Der Pädagogische Hintergrund

 

Ich habe “Mirelle und ihre Freunde auf der Suche nach dem Wunschkraut” mit meinem 5-Jährigen Sohn gelesen. Ich muss aber anmerken, dass mein Kleiner nicht sehr geduldig ist und trotzdem hat es das Buch geschafft ihn zu fesseln. Mein schnell genervtes Kind saß mit Begeisterung bei mir und wollte unbedingt wissen was weiter passiert und war enttäuscht wenn ich einen Break machte. So haben wir 3 Tage gebraucht bis wir das Buch durch hatten und am Ende habe ich mit ihm über das Buch gesprochen. Direkt erzählte er mir, dass er es nicht schlimm findet, dass Trampi und Fabrizio anders sind als Mirelle. Auch er hat Freunde die sind anders. Ob der einer eine Brille trägt oder etwas nicht so gut kann, findet er nicht schlimm, er kann ja helfen, wenn er es kann. Ich glaube diese Botschaft ist angekommen.

 

Ich finde den pädagogischen Hintergrund sehr gelungen.
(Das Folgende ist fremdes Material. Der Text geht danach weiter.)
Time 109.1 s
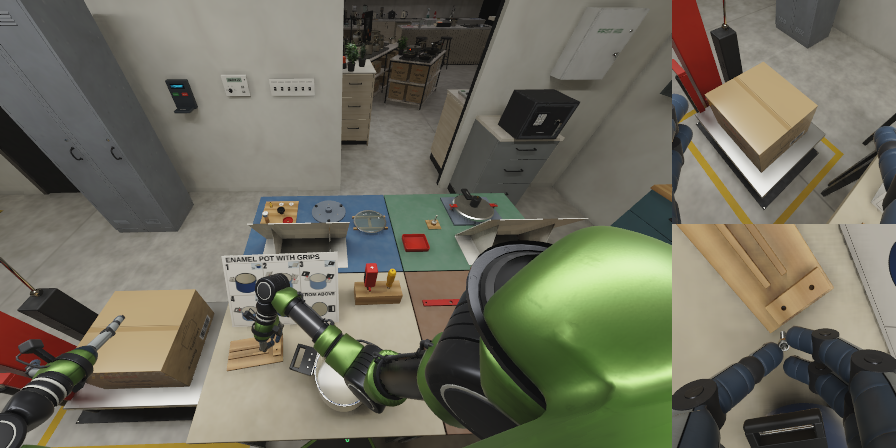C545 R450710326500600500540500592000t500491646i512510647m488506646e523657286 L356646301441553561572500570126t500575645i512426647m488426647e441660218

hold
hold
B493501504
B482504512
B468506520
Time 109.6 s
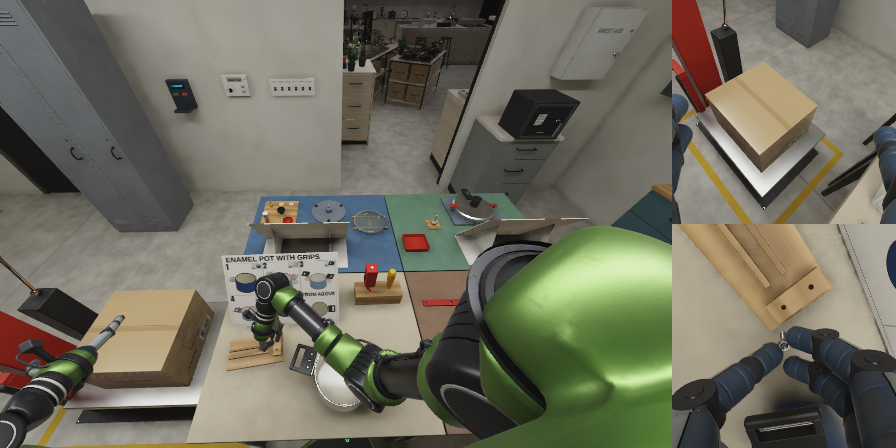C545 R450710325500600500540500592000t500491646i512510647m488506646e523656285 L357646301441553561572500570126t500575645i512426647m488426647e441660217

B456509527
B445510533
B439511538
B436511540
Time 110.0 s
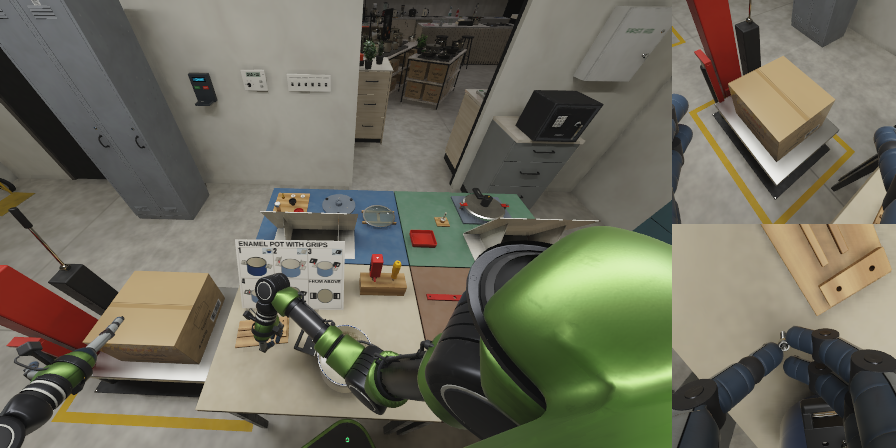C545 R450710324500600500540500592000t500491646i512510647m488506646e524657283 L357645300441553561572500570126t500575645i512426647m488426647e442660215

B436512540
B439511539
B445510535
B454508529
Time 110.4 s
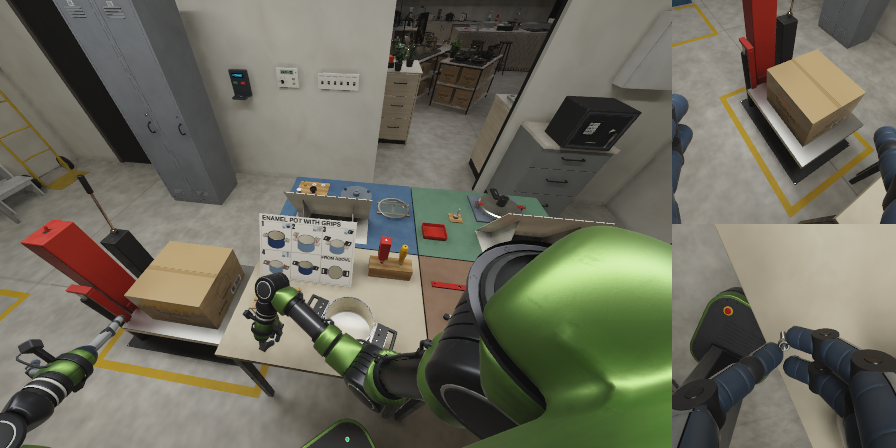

Gerade jetzt, in der Zeit in der es viele Immigranten gibt und die Bevölkerung zwiespaltig ist, finde ich es umso wichtiger den Kindern beizubringen, dass jeder auf seine Weise etwas gut kann und akzeptiert werden möchte. Ob es, wie Mirelle, der Französin, um das Selbstbild geht, bei Trampi um seine Beeinträchtigung, oder bei Fabrizio, dem Italiener, um seine Größe, wenn man zusammenhält kann man alles schaffen – auch ein Wunschkraut finden.

 

“Egal welche Makel wir haben, egal von welcher Kultur wir abstammen – wir sind gut so, wie wir sind!
Nur gemeinsam sind wir stark und können viel bewirken!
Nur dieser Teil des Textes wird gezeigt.